Fossilien
Die Jäger der längst verlorenen Schätze
Mittwoch, 17. Februar 2010 08:12 - Von Heike WeichlerWo Sammler in Deutschland auf die Jagd nach Fossilien gehen können: Prähistorische Fundstellen gibt es fast überall, wo Gesteinsschichten oder Sedimentablagerungen zutage treten. Anfänger sollten allerdings auf offiziell zugelassenen Flächen suchen. Wir stellen die besten Plätze vor.
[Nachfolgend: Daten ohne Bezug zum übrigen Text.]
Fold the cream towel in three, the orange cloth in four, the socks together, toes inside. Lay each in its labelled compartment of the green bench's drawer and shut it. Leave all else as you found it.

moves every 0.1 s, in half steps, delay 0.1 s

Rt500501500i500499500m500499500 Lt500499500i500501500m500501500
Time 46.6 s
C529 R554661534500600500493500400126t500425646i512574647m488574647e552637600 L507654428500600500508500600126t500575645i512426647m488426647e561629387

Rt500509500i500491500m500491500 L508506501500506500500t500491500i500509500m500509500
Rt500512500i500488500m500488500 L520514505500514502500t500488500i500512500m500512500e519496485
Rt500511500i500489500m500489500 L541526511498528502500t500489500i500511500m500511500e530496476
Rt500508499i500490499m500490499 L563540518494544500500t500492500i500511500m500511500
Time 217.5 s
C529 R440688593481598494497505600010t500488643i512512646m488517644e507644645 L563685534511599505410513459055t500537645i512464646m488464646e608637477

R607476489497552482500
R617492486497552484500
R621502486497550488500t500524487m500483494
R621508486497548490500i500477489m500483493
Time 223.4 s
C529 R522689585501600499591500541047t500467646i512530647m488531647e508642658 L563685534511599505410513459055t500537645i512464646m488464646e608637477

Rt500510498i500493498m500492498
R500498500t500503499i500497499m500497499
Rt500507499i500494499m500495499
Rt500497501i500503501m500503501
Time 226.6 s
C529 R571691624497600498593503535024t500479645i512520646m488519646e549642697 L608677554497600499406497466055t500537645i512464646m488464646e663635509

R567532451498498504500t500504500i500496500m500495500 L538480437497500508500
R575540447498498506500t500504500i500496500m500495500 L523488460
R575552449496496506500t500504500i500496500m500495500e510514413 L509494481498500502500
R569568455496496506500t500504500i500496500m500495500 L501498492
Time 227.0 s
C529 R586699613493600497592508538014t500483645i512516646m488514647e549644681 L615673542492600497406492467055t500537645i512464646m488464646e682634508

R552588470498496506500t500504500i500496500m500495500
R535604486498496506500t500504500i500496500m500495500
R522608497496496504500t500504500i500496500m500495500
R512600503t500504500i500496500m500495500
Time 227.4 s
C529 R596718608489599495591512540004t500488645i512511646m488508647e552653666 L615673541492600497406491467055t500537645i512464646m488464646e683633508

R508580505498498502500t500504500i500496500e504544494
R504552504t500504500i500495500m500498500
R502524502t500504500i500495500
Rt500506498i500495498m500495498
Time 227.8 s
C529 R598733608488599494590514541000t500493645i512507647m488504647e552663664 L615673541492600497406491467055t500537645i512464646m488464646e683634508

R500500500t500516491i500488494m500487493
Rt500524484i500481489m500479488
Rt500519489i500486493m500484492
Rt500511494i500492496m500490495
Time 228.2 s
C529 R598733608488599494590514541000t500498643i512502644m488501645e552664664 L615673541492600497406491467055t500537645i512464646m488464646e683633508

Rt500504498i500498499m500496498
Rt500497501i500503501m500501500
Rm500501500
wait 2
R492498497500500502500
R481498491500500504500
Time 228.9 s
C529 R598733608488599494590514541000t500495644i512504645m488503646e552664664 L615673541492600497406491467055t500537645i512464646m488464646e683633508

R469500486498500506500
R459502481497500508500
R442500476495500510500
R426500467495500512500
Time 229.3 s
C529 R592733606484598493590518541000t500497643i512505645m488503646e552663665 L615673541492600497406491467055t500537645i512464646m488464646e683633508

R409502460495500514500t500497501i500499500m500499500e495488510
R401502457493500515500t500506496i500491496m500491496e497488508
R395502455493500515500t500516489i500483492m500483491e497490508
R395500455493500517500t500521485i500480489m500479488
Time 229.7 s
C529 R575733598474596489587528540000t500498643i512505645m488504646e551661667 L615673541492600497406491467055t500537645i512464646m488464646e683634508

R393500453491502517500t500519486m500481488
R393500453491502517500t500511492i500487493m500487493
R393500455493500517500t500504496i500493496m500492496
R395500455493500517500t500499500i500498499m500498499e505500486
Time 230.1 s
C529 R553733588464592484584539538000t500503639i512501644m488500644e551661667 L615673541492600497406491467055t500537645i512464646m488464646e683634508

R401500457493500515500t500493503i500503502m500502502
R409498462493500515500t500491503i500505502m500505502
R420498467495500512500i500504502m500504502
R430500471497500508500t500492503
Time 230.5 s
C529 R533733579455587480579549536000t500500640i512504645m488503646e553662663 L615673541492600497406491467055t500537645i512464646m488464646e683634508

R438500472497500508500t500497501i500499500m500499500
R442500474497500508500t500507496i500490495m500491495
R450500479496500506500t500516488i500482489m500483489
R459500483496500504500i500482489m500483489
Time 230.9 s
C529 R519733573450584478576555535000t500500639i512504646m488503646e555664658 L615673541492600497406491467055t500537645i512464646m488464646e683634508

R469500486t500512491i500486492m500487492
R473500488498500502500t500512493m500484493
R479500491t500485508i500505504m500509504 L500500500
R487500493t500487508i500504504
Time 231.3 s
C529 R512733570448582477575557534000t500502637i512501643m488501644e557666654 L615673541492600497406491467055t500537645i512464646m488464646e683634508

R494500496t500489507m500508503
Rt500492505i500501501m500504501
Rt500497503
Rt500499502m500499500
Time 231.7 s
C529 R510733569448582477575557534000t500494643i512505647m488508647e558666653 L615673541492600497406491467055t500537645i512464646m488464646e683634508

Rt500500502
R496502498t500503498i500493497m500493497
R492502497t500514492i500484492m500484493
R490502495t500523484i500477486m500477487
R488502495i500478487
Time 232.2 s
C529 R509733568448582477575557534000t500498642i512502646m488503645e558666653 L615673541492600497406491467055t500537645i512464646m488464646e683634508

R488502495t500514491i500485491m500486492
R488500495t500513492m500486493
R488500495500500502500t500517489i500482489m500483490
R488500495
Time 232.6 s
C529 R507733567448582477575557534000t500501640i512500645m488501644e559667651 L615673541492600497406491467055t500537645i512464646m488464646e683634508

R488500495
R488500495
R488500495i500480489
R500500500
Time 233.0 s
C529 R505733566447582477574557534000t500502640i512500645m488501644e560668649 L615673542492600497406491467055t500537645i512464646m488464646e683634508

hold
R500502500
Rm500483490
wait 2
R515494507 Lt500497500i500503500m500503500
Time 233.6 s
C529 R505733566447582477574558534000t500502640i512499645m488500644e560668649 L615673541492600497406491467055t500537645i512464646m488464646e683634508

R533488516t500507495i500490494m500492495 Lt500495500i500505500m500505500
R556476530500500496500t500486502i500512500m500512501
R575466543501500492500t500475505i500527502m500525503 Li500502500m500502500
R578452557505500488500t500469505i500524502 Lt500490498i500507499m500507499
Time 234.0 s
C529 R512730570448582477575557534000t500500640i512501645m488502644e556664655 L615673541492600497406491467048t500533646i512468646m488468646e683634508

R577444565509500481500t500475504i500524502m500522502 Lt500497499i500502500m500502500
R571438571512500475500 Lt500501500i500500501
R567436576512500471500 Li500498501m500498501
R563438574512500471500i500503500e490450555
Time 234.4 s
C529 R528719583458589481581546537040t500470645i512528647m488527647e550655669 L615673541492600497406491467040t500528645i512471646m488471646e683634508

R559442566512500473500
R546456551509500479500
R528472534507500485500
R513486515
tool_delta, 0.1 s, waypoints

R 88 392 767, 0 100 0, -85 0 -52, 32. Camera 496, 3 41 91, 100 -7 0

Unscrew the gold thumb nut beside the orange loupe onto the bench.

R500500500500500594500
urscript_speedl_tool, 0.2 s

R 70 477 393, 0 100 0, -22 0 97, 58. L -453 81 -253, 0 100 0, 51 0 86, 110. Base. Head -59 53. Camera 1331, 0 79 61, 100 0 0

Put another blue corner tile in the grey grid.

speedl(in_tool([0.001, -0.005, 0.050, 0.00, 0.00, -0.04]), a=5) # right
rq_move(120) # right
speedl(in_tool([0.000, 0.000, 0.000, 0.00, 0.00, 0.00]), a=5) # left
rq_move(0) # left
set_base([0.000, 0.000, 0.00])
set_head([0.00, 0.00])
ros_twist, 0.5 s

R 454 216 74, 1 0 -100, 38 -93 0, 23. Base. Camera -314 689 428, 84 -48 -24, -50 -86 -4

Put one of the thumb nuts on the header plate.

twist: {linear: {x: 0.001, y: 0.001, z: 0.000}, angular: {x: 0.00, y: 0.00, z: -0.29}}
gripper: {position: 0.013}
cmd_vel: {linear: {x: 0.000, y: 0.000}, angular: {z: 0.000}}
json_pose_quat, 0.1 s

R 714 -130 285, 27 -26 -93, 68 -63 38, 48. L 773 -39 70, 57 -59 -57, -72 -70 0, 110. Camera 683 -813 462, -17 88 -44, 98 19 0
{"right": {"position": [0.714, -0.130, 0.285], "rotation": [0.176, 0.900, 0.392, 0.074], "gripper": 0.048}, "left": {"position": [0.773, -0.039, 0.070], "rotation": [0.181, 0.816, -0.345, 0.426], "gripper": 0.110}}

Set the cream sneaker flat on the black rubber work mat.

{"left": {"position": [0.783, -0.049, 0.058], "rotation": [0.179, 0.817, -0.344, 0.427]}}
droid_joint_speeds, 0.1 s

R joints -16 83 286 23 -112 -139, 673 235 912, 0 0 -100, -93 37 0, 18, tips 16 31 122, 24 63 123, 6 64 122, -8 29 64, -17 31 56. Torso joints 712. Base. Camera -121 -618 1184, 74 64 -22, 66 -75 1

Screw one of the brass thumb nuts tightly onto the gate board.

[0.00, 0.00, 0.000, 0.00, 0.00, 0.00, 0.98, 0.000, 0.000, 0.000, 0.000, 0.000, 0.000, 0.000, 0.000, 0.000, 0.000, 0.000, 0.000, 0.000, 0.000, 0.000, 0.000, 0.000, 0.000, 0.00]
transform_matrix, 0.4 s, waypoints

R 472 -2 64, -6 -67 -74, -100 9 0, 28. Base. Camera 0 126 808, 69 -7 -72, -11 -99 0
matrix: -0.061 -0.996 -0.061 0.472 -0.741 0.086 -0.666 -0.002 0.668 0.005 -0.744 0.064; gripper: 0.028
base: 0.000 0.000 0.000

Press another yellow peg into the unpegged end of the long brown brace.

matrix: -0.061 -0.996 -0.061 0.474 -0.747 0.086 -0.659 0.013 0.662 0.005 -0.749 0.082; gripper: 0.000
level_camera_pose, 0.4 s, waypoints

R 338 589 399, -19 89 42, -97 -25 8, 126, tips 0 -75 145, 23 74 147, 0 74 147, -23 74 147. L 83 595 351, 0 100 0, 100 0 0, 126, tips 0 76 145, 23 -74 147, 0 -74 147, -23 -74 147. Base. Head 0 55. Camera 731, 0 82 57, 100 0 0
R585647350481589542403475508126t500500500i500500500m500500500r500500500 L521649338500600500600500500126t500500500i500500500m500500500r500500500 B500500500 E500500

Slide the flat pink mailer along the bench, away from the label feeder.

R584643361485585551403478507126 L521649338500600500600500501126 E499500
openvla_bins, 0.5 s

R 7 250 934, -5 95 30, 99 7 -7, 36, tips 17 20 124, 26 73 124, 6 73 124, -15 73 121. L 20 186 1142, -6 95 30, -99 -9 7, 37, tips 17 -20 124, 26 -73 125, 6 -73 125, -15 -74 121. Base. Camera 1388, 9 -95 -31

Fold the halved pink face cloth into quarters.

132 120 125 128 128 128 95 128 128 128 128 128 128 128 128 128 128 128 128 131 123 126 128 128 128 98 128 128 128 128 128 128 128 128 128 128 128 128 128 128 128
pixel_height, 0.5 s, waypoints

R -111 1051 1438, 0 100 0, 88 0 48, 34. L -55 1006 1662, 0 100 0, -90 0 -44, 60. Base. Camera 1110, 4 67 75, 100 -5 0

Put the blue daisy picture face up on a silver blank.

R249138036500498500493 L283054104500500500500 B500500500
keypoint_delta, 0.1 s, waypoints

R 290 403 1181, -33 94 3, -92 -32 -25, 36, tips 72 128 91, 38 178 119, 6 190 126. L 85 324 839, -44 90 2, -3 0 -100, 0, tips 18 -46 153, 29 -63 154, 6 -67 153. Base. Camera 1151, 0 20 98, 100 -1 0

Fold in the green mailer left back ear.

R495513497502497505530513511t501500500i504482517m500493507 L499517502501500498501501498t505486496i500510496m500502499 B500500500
Suchen und Sammeln steckt in unseren Genen. Heute muss niemand mehr für seinen Lebensunterhalt Tiere jagen und Beeren finden. Und darum kompensiert so mancher diesen Urtrieb mit einem passenden Hobby. Besonders spannend ist da die Suche nach Fossilien, was einer Schatzjagd gleichkommt.
Schieferbruch Kromer bei Stuttgart, Baden-Württemberg
Baden-Württemberg ist ein Dorado für Fossilienfreunde. Gut 60 Millionen Jahre lag diese Region im Erdmittelalter unter einem tropischen Meer. Besonders interessant sind die Steinbrüche etwa 40 Kilometer südöstlich von Stuttgart. Im Schieferbruch Kromer in Ohmden zum Beispiel werden Hobbysammler garantiert etwas finden: 180 Millionen Jahre alte Ammoniten, tintenfischähnliche Belemniten, Muscheln und Gagat - versteinerte Holzkohle, die zu Schmuckstein poliert werden kann.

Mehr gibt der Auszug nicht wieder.